The Provisions of Westminster (Provisiones Westmonasterii) of 1259 were part of a series of legislative constitutional reforms that arose out of power struggles between Henry III of England and his barons. The King's failed campaigns in France in 1230 and 1242, and his choice of friends and advisers, together with the cost of his failed scheme to make one of his younger sons King of Sicily and help the Pope against the Holy Roman Emperor, led to further disputes with the barons and united opposition in Church and State. Henry's position was not helped by the fact that his lifestyle was extravagant and his tax demands were widely resented. The King's accounts show a list of many charitable donations and payments for building works, including the rebuilding of Westminster Abbey, which began in 1245.

The Provisions themselves were an enlarged scheme of governmental reform drawn up by the committee of 24 barons who had been originally appointed under the Provisions of Oxford, which the Provisions of Westminster superseded. The new document largely reinforced many of the provisions of the earlier Provisions of Oxford, but also provided for additional inheritance and taxation reforms, including the first statutory provisions relating to Mortmain.

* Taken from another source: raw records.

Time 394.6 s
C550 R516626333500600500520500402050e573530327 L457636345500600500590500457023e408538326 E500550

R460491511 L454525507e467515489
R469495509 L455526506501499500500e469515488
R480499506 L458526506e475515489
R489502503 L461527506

As a whole the Provisions consisted of a miscellaneous group of administrative and legal measures demanded by the baronial reformers and their allies during the crisis of 1258–65. The Provisions were also the first English legislation to deliberately alter existing procedures in the King's courts. The measures were also important for expanding the reform movement from the issue of baronial-royal relations to a redefinition of the barons' relations with their tenants and their mutual rights and responsibilities toward one another as enforced in the lords' own courts. In addition, the Provisions of Westminster included proposals for improving the functioning of the royal courts, chiefly new remedies in the civil sphere but also some changes in criminal justice.

Subsequent divisions among the barons themselves enabled Henry to repudiate the Provisions – helped by a papal bull – in 1261. A period of strife begun in 1263, known as the Second Barons' War, ended in a victory for the King in 1267, although the main turning point occurred in 1265 at the Battle of Evesham, where the barons' leader, Simon de Montfort was killed. The clauses of the provisions that limited monarchical authority were then annulled, but the legal clauses of the Provisions of Westminster were reaffirmed in the Statute of Marlborough (1267). The Provisions of Westminster have been described as the most important English legislation since the 1225 reissue of Magna Carta.